Suara.com - Harga Bitcoin (BTC) saat ini diperdagangkan di sekitar US$95.000, sebuah level psikologis yang krusial.

Penurunan harga yang stabil belakangan ini telah menghapus keuntungan yang dikumpulkan sebelumnya, memaksa raja aset kripto ini berada di titik penentuan.

Pasar kini berada dalam kondisi menunggu langkah tegas dari investor besar untuk memutuskan apakah BTC akan mampu memulihkan diri atau justru melanjutkan tren penurunannya dalam beberapa hari ke depan.

Kondisi pasar saat ini ditandai oleh melemahnya dominasi Bitcoin di pasar kripto global.

Dalam beberapa pekan terakhir, dominasi BTC terus menurun, menciptakan apa yang disebut sebagai divergensi bearish yang jelas, terutama terlihat pada indikator Stochastic RSI.

  1. Penurunan Dominasi: Dominasi Bitcoin saat ini tercatat di angka 59,37%, turun signifikan dari level 65,71% yang dicapai pada bulan Juni.
  2. Crossover Bearish: Bersamaan dengan penurunan dominasi, indikator Stochastic RSI mencatat adanya crossover bearish, di mana garis D bergerak di atas garis K. Secara teknis, ini mengindikasikan adanya pergeseran kekuatan pasar yang menguntungkan tekanan jual.

Divergensi ini, ditambah dengan kondisi Relative Strength Index (RSI) yang sebelumnya sempat memasuki wilayah overbought (jenuh beli), secara kolektif menunjukkan melemahnya momentum bullish (penguatan harga).

Secara historis, kondisi teknikal seperti ini sering kali mendahului adanya koreksi harga signifikan atau pembalikan tren.

Dengan momentum yang melemah, ketidakpastian di kalangan trader meningkat mengenai kemampuan Bitcoin untuk mempertahankan level harganya saat ini.

Meskipun indikator momentum jangka pendek terlihat negatif, metrik fundamental jangka panjang memberikan sinyal yang berbeda, mengarah pada potensi pembalikan.

baca juga

Metrik MVRV Z-Score Bitcoin telah turun hingga mencapai titik terendah dalam 14 bulan terakhir.
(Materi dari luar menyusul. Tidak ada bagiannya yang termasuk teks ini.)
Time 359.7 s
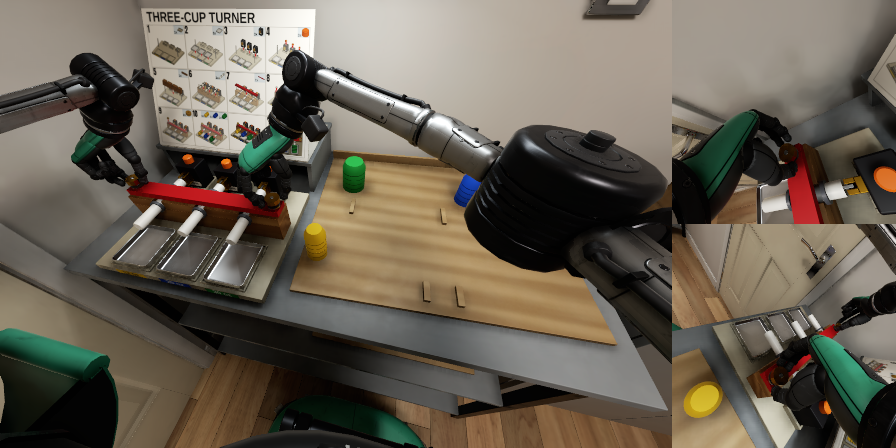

MVRV Z-Score adalah metode yang digunakan untuk menilai apakah Bitcoin sedang diperdagangkan di atas atau di bawah nilai wajarnya (fair value) berdasarkan norma historis.

Penurunan ke titik terendah 14 bulan menunjukkan bahwa BTC saat ini berada di wilayah undervalued (di bawah nilai wajar).

Secara historis, kondisi undervalued sering menandai dimulainya fase akumulasi besar. Ketika MVRV Z-Score mencapai titik rendah serupa, investor jangka panjang biasanya mulai mengakumulasi aset secara besar-besaran, yang pada akhirnya akan mendukung pemulihan harga karena permintaan baru mulai masuk ke pasar.

Jika akumulasi ini meningkat di level harga saat ini, Bitcoin berpotensi mendapatkan momentum yang diperlukan untuk menstabilkan dan membalikkan tren penurunannya.

Dikutip via Pintu, Bitcoin saat ini diperdagangkan di US$95.040, berada di ambang level psikologis krusial. Penurunan harga menjadi semakin intensif setelah BTC menembus pola teknikal head and shoulders pada pekan lalu.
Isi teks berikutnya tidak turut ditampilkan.